Durch Substanzen wie z.B. Cannabis, LSD, Pilze etc. ist im direkten Zusammenhang durch die Substanz selber noch keiner gestorben, da die letale Dosis zur Wirkdosis um Faktoren >1000 auseinander liegt. Nach dem Konsum besteht keine Gefahr der Aggressivität, Konsumenten verhalten sich friedlich.

Bei Alkohol siehts natürlich ganz anders aus mit der Wirk- zur letalen Dosis.. Bei 1-2 Promille ist man recht gut angeheitert, bei >4 Promille bereits wacht man nurnoch unter der Erde auf.

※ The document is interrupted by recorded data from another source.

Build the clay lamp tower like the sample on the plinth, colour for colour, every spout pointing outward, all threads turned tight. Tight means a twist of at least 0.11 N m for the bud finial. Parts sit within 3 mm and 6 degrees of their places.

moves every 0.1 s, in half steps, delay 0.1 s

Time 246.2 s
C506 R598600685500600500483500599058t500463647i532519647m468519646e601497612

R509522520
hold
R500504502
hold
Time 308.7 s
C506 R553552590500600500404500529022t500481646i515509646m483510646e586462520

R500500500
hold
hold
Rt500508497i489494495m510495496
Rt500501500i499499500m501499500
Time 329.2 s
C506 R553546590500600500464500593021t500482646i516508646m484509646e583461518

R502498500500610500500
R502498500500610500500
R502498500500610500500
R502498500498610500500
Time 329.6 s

Und gerade Jugendlichen schaffen das durch ihre Hochmütigkeit beim Koma saufen besonders schnell. So wird der Konsum von Alkohol von vielen garnichtmehr als sehr gefährlich angesehen, weil die Droge einfach viel zu sehr in der Gesellschaft verbreitet ist und über die Gefahren kaum noch gesprochen wird. So sind Geschichten über den Stolz des Alkoholkonsums durchaus üblich. Dann hört man Geschichten wie: "Gestern wieder richtig breit gewesen, ich weiß garnichts mehr, richtig geil gewesen".
Auch ist es cool, wenn man möglichst viel Alkohol trinkt, statt auf einen übermäßigen Konsum zu achten. So heißts dann, ach komm, jetzt trink doch nochmal einen. Einer geht noch... Gerade bei Jugendlichen muss man bei dieser Masche mitziehen wenn man gesellschaftlich in der Gruppe akzeptiert werden möchte.

Das ist ein großes Problem, was bei Alkohol besteht.
 
Zuletzt bearbeitet:
AW: Cannabis Legalisierung

Es wäre nett und einer sachlichen Diskussion mehr als zuträglich, dass wenn man mit Zahlen argumentiert, diese auch ansatzweise belegt. Ansonsten bewegen wir uns nämlich im Bereich der haltlosen Behauptungen. Und ja, dafür ist derjenige zuständige, der die Zahlen anführt und ein Verweis darauf, dass man diese doch im Internet einfach selbst recherchieren könnte zeugt von mangelndem Verständnis für eine fundierte (und hier im PuG regelkonforme) Argumentation/Diskussion.